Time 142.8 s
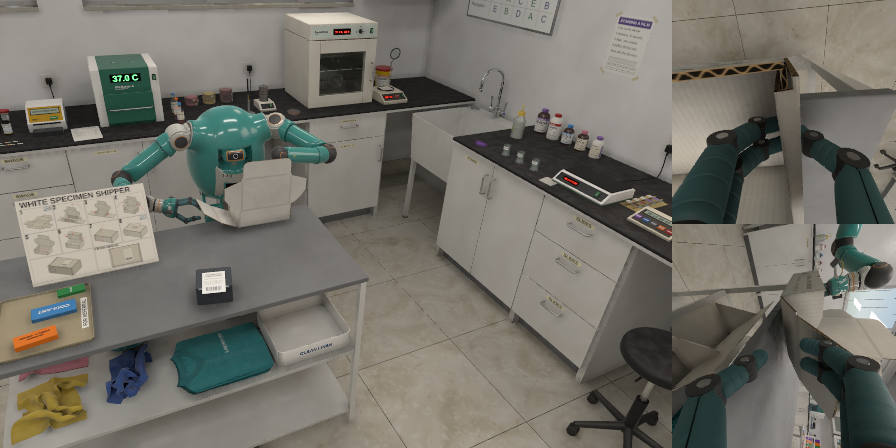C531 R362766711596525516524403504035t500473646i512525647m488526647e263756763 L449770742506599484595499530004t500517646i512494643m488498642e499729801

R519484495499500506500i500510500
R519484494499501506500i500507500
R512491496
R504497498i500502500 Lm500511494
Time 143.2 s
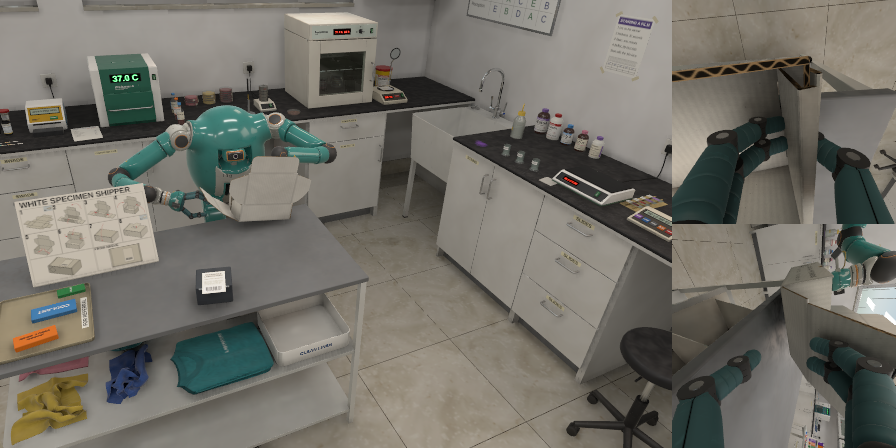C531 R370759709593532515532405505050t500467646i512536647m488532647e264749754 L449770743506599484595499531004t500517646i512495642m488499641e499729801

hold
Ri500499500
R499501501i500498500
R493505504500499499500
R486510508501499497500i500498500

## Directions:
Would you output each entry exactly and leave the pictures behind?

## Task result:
Time 142.8 s
C531 R362766711596525516524403504035t500473646i512525647m488526647e263756763 L449770742506599484595499530004t500517646i512494643m488498642e499729801

R519484495499500506500i500510500
R519484494499501506500i500507500
R512491496
R504497498i500502500 Lm500511494
Time 143.2 s
C531 R370759709593532515532405505050t500467646i512536647m488532647e264749754 L449770743506599484595499531004t500517646i512495642m488499641e499729801

hold
Ri500499500
R499501501i500498500
R493505504500499499500
R486510508501499497500i500498500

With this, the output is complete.